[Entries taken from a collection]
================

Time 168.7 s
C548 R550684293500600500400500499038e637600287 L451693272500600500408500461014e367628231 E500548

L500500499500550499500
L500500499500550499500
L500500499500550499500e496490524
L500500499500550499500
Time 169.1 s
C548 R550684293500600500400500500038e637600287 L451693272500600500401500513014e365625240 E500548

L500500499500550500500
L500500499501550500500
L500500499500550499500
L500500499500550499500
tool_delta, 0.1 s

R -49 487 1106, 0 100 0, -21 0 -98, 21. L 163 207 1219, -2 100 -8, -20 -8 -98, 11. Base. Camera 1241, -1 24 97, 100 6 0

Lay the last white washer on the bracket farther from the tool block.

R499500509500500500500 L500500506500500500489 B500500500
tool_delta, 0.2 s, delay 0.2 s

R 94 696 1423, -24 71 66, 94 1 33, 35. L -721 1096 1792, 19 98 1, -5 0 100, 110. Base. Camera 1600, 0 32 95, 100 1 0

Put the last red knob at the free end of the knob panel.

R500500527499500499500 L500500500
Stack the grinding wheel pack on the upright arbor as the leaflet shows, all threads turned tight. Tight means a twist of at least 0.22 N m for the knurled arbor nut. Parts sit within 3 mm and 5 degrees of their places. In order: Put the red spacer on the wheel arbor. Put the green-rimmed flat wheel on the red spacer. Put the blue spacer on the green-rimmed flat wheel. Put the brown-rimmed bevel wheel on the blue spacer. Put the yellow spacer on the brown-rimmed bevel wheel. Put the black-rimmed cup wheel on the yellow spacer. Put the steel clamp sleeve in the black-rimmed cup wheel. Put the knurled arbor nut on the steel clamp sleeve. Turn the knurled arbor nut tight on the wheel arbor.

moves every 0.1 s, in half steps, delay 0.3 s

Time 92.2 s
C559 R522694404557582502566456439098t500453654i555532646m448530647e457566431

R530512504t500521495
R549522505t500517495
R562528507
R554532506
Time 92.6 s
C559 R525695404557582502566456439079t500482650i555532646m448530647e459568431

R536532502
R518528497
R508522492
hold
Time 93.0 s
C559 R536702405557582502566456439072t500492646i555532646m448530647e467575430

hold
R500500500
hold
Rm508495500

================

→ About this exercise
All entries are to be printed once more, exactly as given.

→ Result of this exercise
Time 168.7 s
C548 R550684293500600500400500499038e637600287 L451693272500600500408500461014e367628231 E500548

L500500499500550499500
L500500499500550499500
L500500499500550499500e496490524
L500500499500550499500
Time 169.1 s
C548 R550684293500600500400500500038e637600287 L451693272500600500401500513014e365625240 E500548

L500500499500550500500
L500500499501550500500
L500500499500550499500
L500500499500550499500
tool_delta, 0.1 s

R -49 487 1106, 0 100 0, -21 0 -98, 21. L 163 207 1219, -2 100 -8, -20 -8 -98, 11. Base. Camera 1241, -1 24 97, 100 6 0

Lay the last white washer on the bracket farther from the tool block.

R499500509500500500500 L500500506500500500489 B500500500
tool_delta, 0.2 s, delay 0.2 s

R 94 696 1423, -24 71 66, 94 1 33, 35. L -721 1096 1792, 19 98 1, -5 0 100, 110. Base. Camera 1600, 0 32 95, 100 1 0

Put the last red knob at the free end of the knob panel.

R500500527499500499500 L500500500
Stack the grinding wheel pack on the upright arbor as the leaflet shows, all threads turned tight. Tight means a twist of at least 0.22 N m for the knurled arbor nut. Parts sit within 3 mm and 5 degrees of their places. In order: Put the red spacer on the wheel arbor. Put the green-rimmed flat wheel on the red spacer. Put the blue spacer on the green-rimmed flat wheel. Put the brown-rimmed bevel wheel on the blue spacer. Put the yellow spacer on the brown-rimmed bevel wheel. Put the black-rimmed cup wheel on the yellow spacer. Put the steel clamp sleeve in the black-rimmed cup wheel. Put the knurled arbor nut on the steel clamp sleeve. Turn the knurled arbor nut tight on the wheel arbor.

moves every 0.1 s, in half steps, delay 0.3 s

Time 92.2 s
C559 R522694404557582502566456439098t500453654i555532646m448530647e457566431

R530512504t500521495
R549522505t500517495
R562528507
R554532506
Time 92.6 s
C559 R525695404557582502566456439079t500482650i555532646m448530647e459568431

R536532502
R518528497
R508522492
hold
Time 93.0 s
C559 R536702405557582502566456439072t500492646i555532646m448530647e467575430

hold
R500500500
hold
Rm508495500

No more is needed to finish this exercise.